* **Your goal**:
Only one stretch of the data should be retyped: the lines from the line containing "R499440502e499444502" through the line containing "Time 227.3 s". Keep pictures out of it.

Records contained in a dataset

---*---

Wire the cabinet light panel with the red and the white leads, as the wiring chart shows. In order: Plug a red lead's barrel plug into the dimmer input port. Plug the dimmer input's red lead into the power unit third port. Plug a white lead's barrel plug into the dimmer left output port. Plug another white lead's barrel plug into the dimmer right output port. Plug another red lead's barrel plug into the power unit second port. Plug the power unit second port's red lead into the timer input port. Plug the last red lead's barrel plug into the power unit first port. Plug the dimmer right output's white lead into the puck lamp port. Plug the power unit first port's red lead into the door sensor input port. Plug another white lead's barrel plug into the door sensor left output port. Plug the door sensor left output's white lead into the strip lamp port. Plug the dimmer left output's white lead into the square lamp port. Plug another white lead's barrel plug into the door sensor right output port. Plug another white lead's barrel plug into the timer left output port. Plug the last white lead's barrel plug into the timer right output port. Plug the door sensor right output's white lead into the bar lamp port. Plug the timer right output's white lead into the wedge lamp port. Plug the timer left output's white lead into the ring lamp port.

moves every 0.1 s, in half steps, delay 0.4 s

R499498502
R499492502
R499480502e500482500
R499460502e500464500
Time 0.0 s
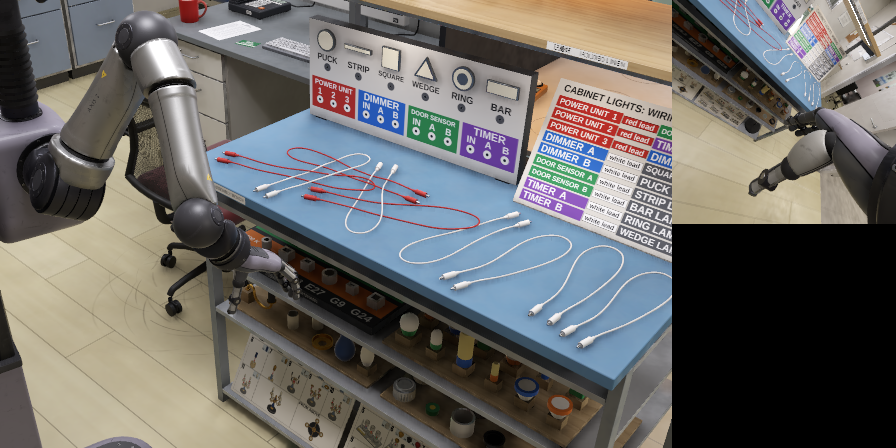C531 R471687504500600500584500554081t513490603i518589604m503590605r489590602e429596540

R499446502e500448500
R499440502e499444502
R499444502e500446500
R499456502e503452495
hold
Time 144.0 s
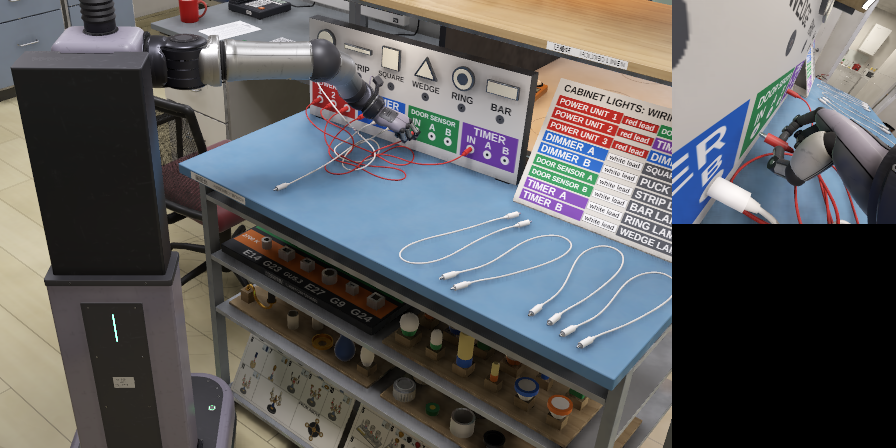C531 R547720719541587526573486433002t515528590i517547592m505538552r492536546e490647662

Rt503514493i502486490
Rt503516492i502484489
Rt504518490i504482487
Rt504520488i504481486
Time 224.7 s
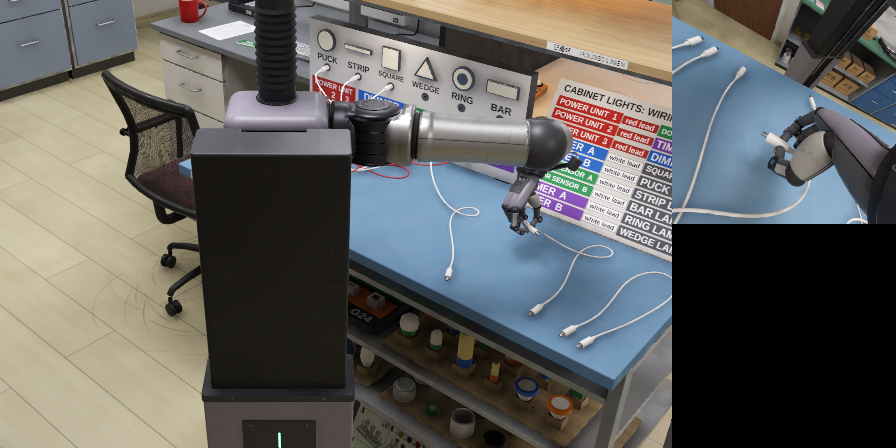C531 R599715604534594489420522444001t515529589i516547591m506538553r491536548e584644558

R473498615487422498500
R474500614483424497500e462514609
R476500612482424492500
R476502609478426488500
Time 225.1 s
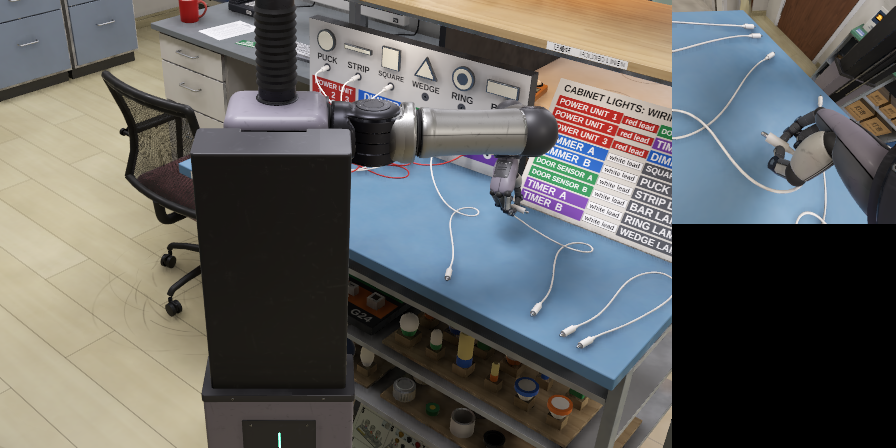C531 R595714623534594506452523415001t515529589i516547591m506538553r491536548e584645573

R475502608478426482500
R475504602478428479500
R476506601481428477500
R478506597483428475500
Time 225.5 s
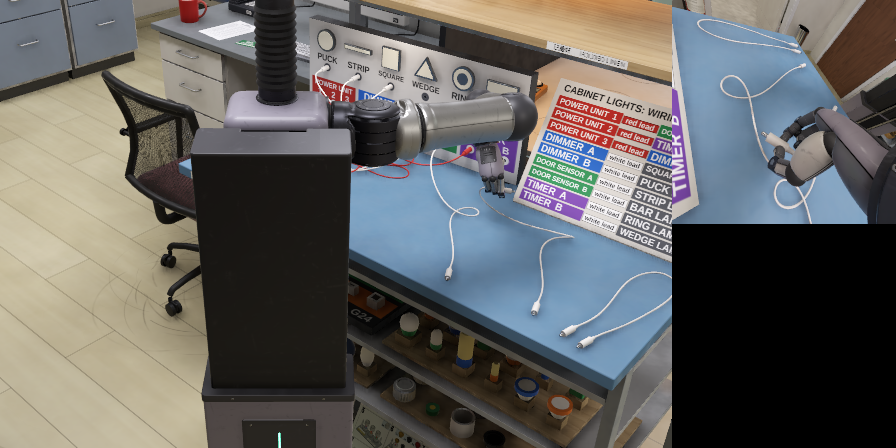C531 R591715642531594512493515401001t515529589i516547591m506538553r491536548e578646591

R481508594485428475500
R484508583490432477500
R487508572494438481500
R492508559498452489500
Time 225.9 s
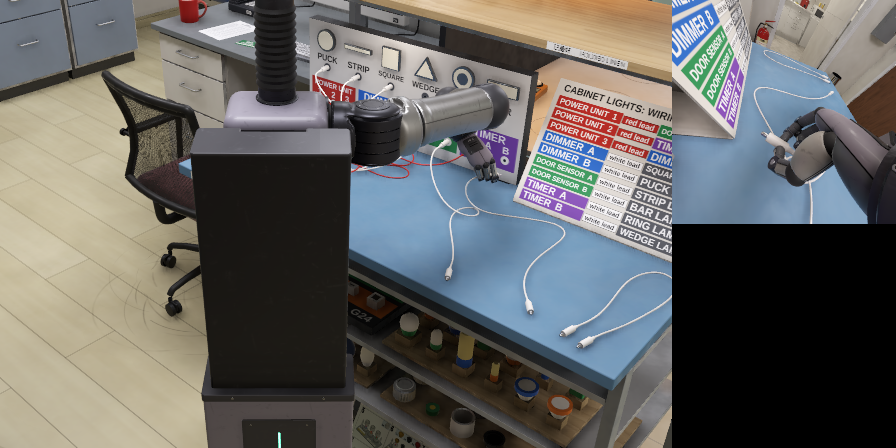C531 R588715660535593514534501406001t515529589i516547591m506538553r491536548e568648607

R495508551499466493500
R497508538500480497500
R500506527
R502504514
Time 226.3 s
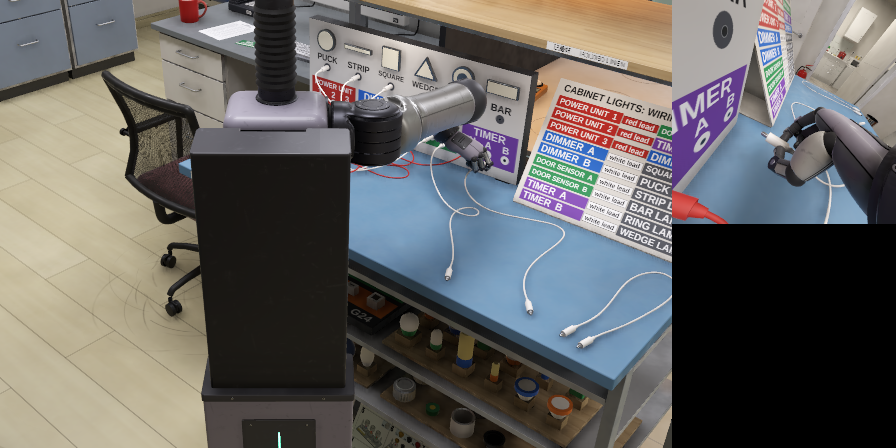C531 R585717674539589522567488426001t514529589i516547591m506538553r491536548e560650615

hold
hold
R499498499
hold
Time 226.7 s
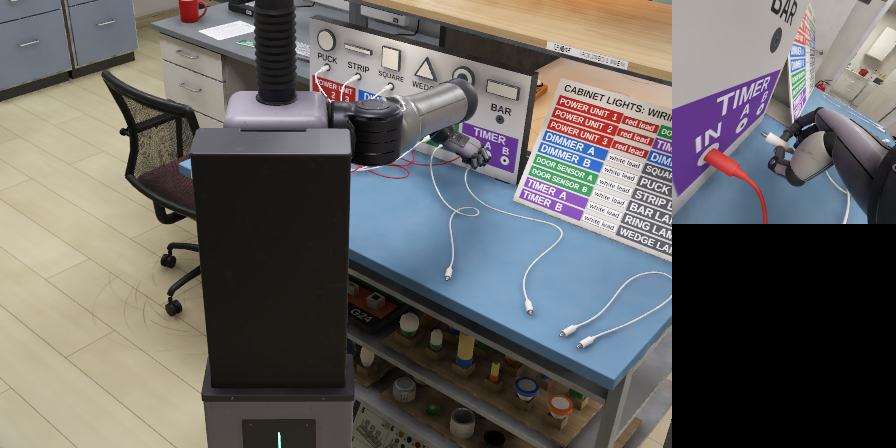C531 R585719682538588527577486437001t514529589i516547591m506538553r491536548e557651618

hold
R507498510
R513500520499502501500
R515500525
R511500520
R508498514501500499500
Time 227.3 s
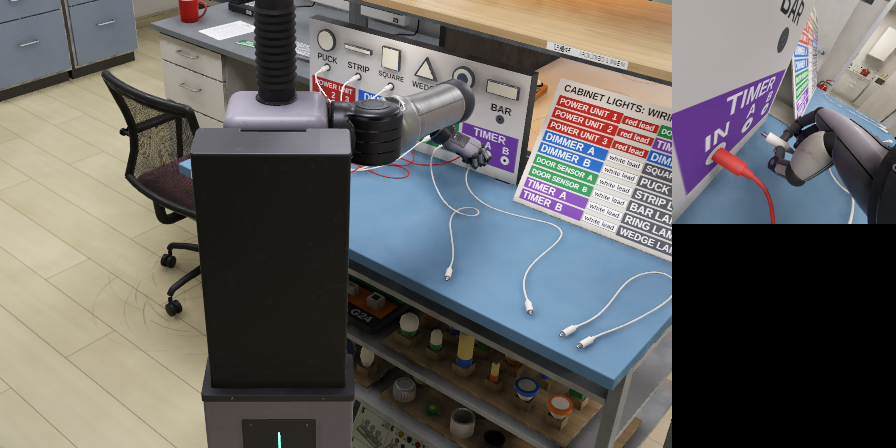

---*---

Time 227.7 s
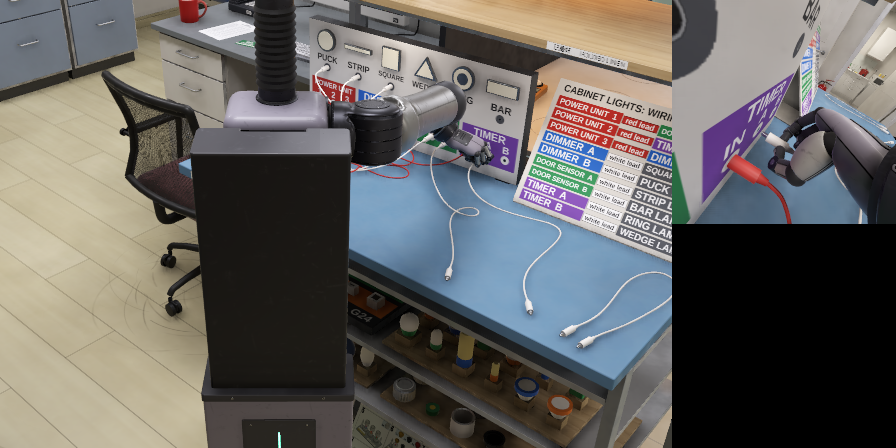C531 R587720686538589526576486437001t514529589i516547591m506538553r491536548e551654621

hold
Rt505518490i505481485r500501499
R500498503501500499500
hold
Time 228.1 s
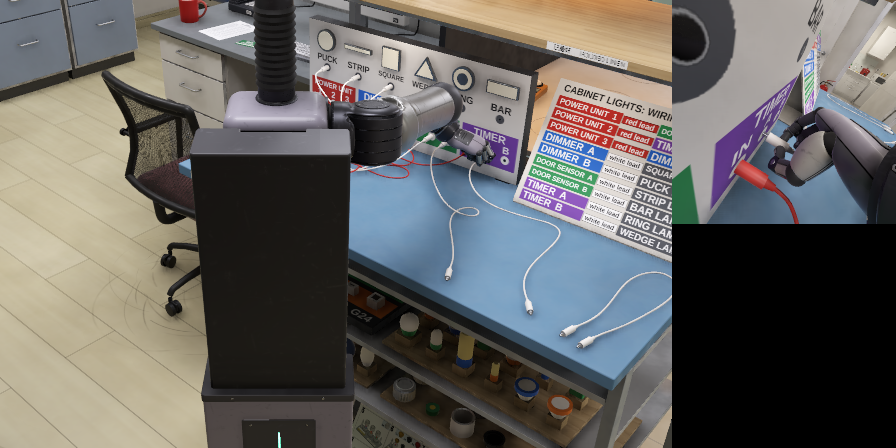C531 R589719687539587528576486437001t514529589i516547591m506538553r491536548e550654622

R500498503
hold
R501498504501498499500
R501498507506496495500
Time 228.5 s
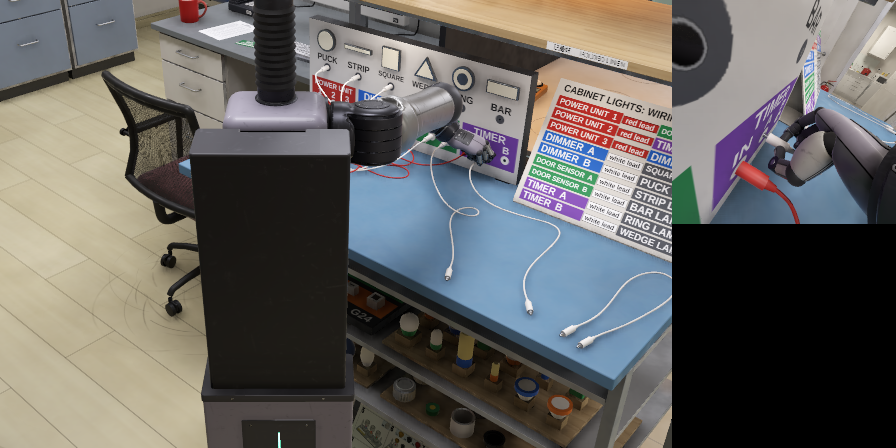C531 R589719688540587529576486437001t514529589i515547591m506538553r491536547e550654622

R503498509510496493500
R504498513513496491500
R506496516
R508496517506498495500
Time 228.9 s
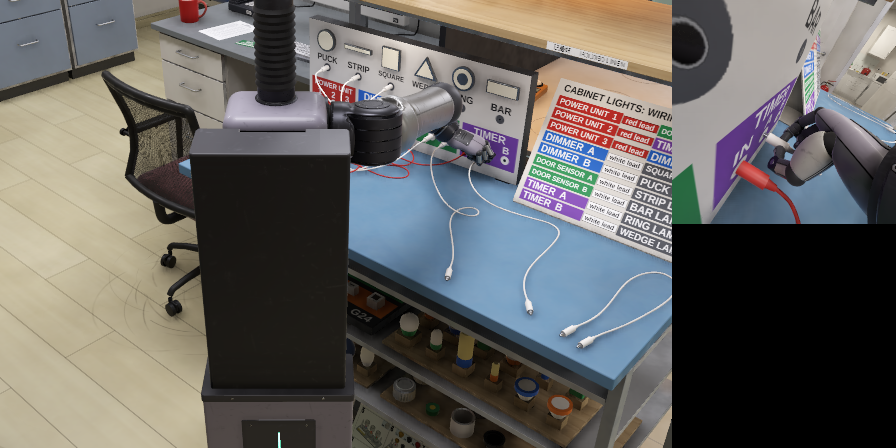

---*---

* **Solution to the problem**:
R499440502e499444502
R499444502e500446500
R499456502e503452495
hold
Time 144.0 s
C531 R547720719541587526573486433002t515528590i517547592m505538552r492536546e490647662

Rt503514493i502486490
Rt503516492i502484489
Rt504518490i504482487
Rt504520488i504481486
Time 224.7 s
C531 R599715604534594489420522444001t515529589i516547591m506538553r491536548e584644558

R473498615487422498500
R474500614483424497500e462514609
R476500612482424492500
R476502609478426488500
Time 225.1 s
C531 R595714623534594506452523415001t515529589i516547591m506538553r491536548e584645573

R475502608478426482500
R475504602478428479500
R476506601481428477500
R478506597483428475500
Time 225.5 s
C531 R591715642531594512493515401001t515529589i516547591m506538553r491536548e578646591

R481508594485428475500
R484508583490432477500
R487508572494438481500
R492508559498452489500
Time 225.9 s
C531 R588715660535593514534501406001t515529589i516547591m506538553r491536548e568648607

R495508551499466493500
R497508538500480497500
R500506527
R502504514
Time 226.3 s
C531 R585717674539589522567488426001t514529589i516547591m506538553r491536548e560650615

hold
hold
R499498499
hold
Time 226.7 s
C531 R585719682538588527577486437001t514529589i516547591m506538553r491536548e557651618

hold
R507498510
R513500520499502501500
R515500525
R511500520
R508498514501500499500
Time 227.3 s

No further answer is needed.